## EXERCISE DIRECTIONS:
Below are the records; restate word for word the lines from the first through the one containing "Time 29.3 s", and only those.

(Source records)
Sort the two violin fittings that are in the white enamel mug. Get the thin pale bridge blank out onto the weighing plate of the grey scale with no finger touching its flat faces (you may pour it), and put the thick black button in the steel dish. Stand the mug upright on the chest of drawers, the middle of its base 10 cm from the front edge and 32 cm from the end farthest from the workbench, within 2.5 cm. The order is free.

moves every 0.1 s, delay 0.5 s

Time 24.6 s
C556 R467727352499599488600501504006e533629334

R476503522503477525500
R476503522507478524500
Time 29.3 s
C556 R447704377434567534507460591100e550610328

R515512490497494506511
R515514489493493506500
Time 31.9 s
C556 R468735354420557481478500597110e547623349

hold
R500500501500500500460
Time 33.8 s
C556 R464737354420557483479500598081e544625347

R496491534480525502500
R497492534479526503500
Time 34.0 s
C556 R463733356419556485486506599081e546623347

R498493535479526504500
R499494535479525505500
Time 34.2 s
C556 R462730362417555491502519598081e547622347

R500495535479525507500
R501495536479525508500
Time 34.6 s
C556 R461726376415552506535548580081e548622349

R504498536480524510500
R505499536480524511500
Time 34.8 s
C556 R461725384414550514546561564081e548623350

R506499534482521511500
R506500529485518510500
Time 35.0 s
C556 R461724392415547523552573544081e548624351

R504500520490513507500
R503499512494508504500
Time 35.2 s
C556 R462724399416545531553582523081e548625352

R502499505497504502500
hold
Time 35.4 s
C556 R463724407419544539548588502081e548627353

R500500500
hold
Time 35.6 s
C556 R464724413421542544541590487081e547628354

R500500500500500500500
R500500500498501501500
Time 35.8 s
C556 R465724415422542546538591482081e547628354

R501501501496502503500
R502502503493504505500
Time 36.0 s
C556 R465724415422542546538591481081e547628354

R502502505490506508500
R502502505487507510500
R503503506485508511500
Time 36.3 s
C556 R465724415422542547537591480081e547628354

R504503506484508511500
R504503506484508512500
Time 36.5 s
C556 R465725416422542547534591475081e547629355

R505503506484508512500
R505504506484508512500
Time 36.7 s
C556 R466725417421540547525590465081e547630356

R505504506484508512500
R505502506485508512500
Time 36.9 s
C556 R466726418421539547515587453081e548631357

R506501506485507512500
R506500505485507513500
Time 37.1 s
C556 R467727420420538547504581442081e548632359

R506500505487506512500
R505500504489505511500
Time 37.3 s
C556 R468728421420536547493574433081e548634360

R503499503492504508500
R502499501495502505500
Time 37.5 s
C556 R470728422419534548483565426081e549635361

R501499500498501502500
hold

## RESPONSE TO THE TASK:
Sort the two violin fittings that are in the white enamel mug. Get the thin pale bridge blank out onto the weighing plate of the grey scale with no finger touching its flat faces (you may pour it), and put the thick black button in the steel dish. Stand the mug upright on the chest of drawers, the middle of its base 10 cm from the front edge and 32 cm from the end farthest from the workbench, within 2.5 cm. The order is free.

moves every 0.1 s, delay 0.5 s

Time 24.6 s
C556 R467727352499599488600501504006e533629334

R476503522503477525500
R476503522507478524500
Time 29.3 s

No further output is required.